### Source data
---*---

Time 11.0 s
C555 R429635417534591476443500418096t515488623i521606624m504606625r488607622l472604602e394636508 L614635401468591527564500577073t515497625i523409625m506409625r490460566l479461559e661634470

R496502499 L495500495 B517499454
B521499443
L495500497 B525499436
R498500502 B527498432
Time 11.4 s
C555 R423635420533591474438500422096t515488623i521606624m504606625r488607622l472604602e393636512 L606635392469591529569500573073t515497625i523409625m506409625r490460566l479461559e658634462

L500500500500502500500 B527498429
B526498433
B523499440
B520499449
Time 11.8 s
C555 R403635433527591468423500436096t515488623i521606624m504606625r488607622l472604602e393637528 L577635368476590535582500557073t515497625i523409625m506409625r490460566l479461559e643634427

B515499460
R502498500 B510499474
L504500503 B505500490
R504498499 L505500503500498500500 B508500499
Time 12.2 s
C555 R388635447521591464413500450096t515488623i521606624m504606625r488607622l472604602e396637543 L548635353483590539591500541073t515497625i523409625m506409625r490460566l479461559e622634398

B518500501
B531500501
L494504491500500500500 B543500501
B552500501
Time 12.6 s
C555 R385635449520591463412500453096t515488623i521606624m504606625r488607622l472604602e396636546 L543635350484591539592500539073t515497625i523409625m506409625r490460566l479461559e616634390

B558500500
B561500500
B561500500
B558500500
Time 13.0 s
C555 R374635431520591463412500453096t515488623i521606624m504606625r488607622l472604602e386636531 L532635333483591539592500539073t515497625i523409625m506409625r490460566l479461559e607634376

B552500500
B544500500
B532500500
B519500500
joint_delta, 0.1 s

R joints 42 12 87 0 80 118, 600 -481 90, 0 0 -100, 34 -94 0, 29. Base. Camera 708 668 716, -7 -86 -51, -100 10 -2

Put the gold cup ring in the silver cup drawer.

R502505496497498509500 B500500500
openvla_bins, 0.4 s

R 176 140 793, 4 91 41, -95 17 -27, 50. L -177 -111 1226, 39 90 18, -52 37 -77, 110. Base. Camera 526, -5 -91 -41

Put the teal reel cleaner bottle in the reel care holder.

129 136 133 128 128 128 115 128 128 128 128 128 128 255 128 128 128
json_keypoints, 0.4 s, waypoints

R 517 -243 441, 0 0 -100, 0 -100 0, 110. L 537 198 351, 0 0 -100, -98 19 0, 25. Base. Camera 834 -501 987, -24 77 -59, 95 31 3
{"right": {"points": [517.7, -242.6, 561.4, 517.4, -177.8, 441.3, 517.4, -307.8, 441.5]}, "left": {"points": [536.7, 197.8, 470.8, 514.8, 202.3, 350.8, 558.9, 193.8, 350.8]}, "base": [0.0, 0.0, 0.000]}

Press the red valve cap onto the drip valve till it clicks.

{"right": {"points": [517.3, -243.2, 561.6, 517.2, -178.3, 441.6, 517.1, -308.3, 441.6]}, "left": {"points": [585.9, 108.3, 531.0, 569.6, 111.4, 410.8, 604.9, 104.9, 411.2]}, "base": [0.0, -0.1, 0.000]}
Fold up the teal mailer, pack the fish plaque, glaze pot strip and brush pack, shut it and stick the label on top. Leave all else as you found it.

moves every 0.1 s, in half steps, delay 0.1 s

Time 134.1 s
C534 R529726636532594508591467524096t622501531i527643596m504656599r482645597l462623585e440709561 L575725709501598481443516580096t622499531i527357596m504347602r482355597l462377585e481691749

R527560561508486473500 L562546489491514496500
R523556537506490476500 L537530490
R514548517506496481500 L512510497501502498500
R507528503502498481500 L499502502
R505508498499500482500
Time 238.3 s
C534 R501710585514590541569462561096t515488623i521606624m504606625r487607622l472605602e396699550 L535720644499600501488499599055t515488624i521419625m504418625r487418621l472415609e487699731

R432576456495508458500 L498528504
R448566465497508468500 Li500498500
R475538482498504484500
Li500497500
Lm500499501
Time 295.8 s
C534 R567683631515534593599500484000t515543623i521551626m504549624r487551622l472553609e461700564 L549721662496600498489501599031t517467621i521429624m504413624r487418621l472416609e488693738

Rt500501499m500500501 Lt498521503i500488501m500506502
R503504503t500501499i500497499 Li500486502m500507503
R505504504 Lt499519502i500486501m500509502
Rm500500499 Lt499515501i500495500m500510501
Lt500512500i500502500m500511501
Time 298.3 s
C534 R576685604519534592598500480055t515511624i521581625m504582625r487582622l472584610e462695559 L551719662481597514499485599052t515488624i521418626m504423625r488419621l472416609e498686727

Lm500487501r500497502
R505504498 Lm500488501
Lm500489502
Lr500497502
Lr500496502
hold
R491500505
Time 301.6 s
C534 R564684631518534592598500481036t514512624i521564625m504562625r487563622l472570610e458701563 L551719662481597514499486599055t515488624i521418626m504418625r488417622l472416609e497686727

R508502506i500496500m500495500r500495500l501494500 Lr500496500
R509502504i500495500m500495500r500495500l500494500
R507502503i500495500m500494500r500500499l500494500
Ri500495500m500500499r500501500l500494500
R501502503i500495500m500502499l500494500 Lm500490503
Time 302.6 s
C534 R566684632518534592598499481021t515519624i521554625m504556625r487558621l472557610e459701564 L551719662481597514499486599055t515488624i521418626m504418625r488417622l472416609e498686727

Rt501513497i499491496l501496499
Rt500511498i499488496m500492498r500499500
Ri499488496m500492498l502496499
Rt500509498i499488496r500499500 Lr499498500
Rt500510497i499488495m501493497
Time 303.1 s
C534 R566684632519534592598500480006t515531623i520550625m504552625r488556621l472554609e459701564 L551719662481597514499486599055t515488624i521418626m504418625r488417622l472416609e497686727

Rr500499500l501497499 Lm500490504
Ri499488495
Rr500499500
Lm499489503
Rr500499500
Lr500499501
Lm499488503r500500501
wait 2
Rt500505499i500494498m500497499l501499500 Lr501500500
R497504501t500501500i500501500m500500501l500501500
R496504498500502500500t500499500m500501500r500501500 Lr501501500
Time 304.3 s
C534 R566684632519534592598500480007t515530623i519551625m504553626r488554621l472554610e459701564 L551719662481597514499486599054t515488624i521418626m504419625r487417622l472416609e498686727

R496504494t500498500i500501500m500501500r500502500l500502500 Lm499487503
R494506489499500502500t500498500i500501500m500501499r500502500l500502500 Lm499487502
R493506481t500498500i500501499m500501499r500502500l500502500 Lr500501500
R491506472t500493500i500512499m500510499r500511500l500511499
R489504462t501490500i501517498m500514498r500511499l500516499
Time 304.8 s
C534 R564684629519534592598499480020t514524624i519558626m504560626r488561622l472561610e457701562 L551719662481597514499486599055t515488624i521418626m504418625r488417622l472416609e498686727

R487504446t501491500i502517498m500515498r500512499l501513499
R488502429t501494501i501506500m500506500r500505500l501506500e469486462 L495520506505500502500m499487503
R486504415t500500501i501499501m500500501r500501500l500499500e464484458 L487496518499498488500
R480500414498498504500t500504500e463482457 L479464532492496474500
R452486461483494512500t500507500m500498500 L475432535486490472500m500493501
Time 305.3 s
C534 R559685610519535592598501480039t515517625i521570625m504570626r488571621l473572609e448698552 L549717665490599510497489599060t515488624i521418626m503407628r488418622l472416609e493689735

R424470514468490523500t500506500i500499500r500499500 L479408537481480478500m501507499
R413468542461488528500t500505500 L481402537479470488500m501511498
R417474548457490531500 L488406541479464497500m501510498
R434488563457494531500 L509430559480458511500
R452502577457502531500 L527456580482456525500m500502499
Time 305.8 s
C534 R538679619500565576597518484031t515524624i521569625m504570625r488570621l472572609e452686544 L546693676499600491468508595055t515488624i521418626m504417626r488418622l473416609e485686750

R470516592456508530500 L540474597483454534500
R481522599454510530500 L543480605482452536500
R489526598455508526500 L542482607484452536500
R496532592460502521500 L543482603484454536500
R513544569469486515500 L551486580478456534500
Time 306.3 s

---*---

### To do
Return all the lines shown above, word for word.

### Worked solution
Time 11.0 s
C555 R429635417534591476443500418096t515488623i521606624m504606625r488607622l472604602e394636508 L614635401468591527564500577073t515497625i523409625m506409625r490460566l479461559e661634470

R496502499 L495500495 B517499454
B521499443
L495500497 B525499436
R498500502 B527498432
Time 11.4 s
C555 R423635420533591474438500422096t515488623i521606624m504606625r488607622l472604602e393636512 L606635392469591529569500573073t515497625i523409625m506409625r490460566l479461559e658634462

L500500500500502500500 B527498429
B526498433
B523499440
B520499449
Time 11.8 s
C555 R403635433527591468423500436096t515488623i521606624m504606625r488607622l472604602e393637528 L577635368476590535582500557073t515497625i523409625m506409625r490460566l479461559e643634427

B515499460
R502498500 B510499474
L504500503 B505500490
R504498499 L505500503500498500500 B508500499
Time 12.2 s
C555 R388635447521591464413500450096t515488623i521606624m504606625r488607622l472604602e396637543 L548635353483590539591500541073t515497625i523409625m506409625r490460566l479461559e622634398

B518500501
B531500501
L494504491500500500500 B543500501
B552500501
Time 12.6 s
C555 R385635449520591463412500453096t515488623i521606624m504606625r488607622l472604602e396636546 L543635350484591539592500539073t515497625i523409625m506409625r490460566l479461559e616634390

B558500500
B561500500
B561500500
B558500500
Time 13.0 s
C555 R374635431520591463412500453096t515488623i521606624m504606625r488607622l472604602e386636531 L532635333483591539592500539073t515497625i523409625m506409625r490460566l479461559e607634376

B552500500
B544500500
B532500500
B519500500
joint_delta, 0.1 s

R joints 42 12 87 0 80 118, 600 -481 90, 0 0 -100, 34 -94 0, 29. Base. Camera 708 668 716, -7 -86 -51, -100 10 -2

Put the gold cup ring in the silver cup drawer.

R502505496497498509500 B500500500
openvla_bins, 0.4 s

R 176 140 793, 4 91 41, -95 17 -27, 50. L -177 -111 1226, 39 90 18, -52 37 -77, 110. Base. Camera 526, -5 -91 -41

Put the teal reel cleaner bottle in the reel care holder.

129 136 133 128 128 128 115 128 128 128 128 128 128 255 128 128 128
json_keypoints, 0.4 s, waypoints

R 517 -243 441, 0 0 -100, 0 -100 0, 110. L 537 198 351, 0 0 -100, -98 19 0, 25. Base. Camera 834 -501 987, -24 77 -59, 95 31 3
{"right": {"points": [517.7, -242.6, 561.4, 517.4, -177.8, 441.3, 517.4, -307.8, 441.5]}, "left": {"points": [536.7, 197.8, 470.8, 514.8, 202.3, 350.8, 558.9, 193.8, 350.8]}, "base": [0.0, 0.0, 0.000]}

Press the red valve cap onto the drip valve till it clicks.

{"right": {"points": [517.3, -243.2, 561.6, 517.2, -178.3, 441.6, 517.1, -308.3, 441.6]}, "left": {"points": [585.9, 108.3, 531.0, 569.6, 111.4, 410.8, 604.9, 104.9, 411.2]}, "base": [0.0, -0.1, 0.000]}
Fold up the teal mailer, pack the fish plaque, glaze pot strip and brush pack, shut it and stick the label on top. Leave all else as you found it.

moves every 0.1 s, in half steps, delay 0.1 s

Time 134.1 s
C534 R529726636532594508591467524096t622501531i527643596m504656599r482645597l462623585e440709561 L575725709501598481443516580096t622499531i527357596m504347602r482355597l462377585e481691749

R527560561508486473500 L562546489491514496500
R523556537506490476500 L537530490
R514548517506496481500 L512510497501502498500
R507528503502498481500 L499502502
R505508498499500482500
Time 238.3 s
C534 R501710585514590541569462561096t515488623i521606624m504606625r487607622l472605602e396699550 L535720644499600501488499599055t515488624i521419625m504418625r487418621l472415609e487699731

R432576456495508458500 L498528504
R448566465497508468500 Li500498500
R475538482498504484500
Li500497500
Lm500499501
Time 295.8 s
C534 R567683631515534593599500484000t515543623i521551626m504549624r487551622l472553609e461700564 L549721662496600498489501599031t517467621i521429624m504413624r487418621l472416609e488693738

Rt500501499m500500501 Lt498521503i500488501m500506502
R503504503t500501499i500497499 Li500486502m500507503
R505504504 Lt499519502i500486501m500509502
Rm500500499 Lt499515501i500495500m500510501
Lt500512500i500502500m500511501
Time 298.3 s
C534 R576685604519534592598500480055t515511624i521581625m504582625r487582622l472584610e462695559 L551719662481597514499485599052t515488624i521418626m504423625r488419621l472416609e498686727

Lm500487501r500497502
R505504498 Lm500488501
Lm500489502
Lr500497502
Lr500496502
hold
R491500505
Time 301.6 s
C534 R564684631518534592598500481036t514512624i521564625m504562625r487563622l472570610e458701563 L551719662481597514499486599055t515488624i521418626m504418625r488417622l472416609e497686727

R508502506i500496500m500495500r500495500l501494500 Lr500496500
R509502504i500495500m500495500r500495500l500494500
R507502503i500495500m500494500r500500499l500494500
Ri500495500m500500499r500501500l500494500
R501502503i500495500m500502499l500494500 Lm500490503
Time 302.6 s
C534 R566684632518534592598499481021t515519624i521554625m504556625r487558621l472557610e459701564 L551719662481597514499486599055t515488624i521418626m504418625r488417622l472416609e498686727

Rt501513497i499491496l501496499
Rt500511498i499488496m500492498r500499500
Ri499488496m500492498l502496499
Rt500509498i499488496r500499500 Lr499498500
Rt500510497i499488495m501493497
Time 303.1 s
C534 R566684632519534592598500480006t515531623i520550625m504552625r488556621l472554609e459701564 L551719662481597514499486599055t515488624i521418626m504418625r488417622l472416609e497686727

Rr500499500l501497499 Lm500490504
Ri499488495
Rr500499500
Lm499489503
Rr500499500
Lr500499501
Lm499488503r500500501
wait 2
Rt500505499i500494498m500497499l501499500 Lr501500500
R497504501t500501500i500501500m500500501l500501500
R496504498500502500500t500499500m500501500r500501500 Lr501501500
Time 304.3 s
C534 R566684632519534592598500480007t515530623i519551625m504553626r488554621l472554610e459701564 L551719662481597514499486599054t515488624i521418626m504419625r487417622l472416609e498686727

R496504494t500498500i500501500m500501500r500502500l500502500 Lm499487503
R494506489499500502500t500498500i500501500m500501499r500502500l500502500 Lm499487502
R493506481t500498500i500501499m500501499r500502500l500502500 Lr500501500
R491506472t500493500i500512499m500510499r500511500l500511499
R489504462t501490500i501517498m500514498r500511499l500516499
Time 304.8 s
C534 R564684629519534592598499480020t514524624i519558626m504560626r488561622l472561610e457701562 L551719662481597514499486599055t515488624i521418626m504418625r488417622l472416609e498686727

R487504446t501491500i502517498m500515498r500512499l501513499
R488502429t501494501i501506500m500506500r500505500l501506500e469486462 L495520506505500502500m499487503
R486504415t500500501i501499501m500500501r500501500l500499500e464484458 L487496518499498488500
R480500414498498504500t500504500e463482457 L479464532492496474500
R452486461483494512500t500507500m500498500 L475432535486490472500m500493501
Time 305.3 s
C534 R559685610519535592598501480039t515517625i521570625m504570626r488571621l473572609e448698552 L549717665490599510497489599060t515488624i521418626m503407628r488418622l472416609e493689735

R424470514468490523500t500506500i500499500r500499500 L479408537481480478500m501507499
R413468542461488528500t500505500 L481402537479470488500m501511498
R417474548457490531500 L488406541479464497500m501510498
R434488563457494531500 L509430559480458511500
R452502577457502531500 L527456580482456525500m500502499
Time 305.8 s
C534 R538679619500565576597518484031t515524624i521569625m504570625r488570621l472572609e452686544 L546693676499600491468508595055t515488624i521418626m504417626r488418622l473416609e485686750

R470516592456508530500 L540474597483454534500
R481522599454510530500 L543480605482452536500
R489526598455508526500 L542482607484452536500
R496532592460502521500 L543482603484454536500
R513544569469486515500 L551486580478456534500
Time 306.3 s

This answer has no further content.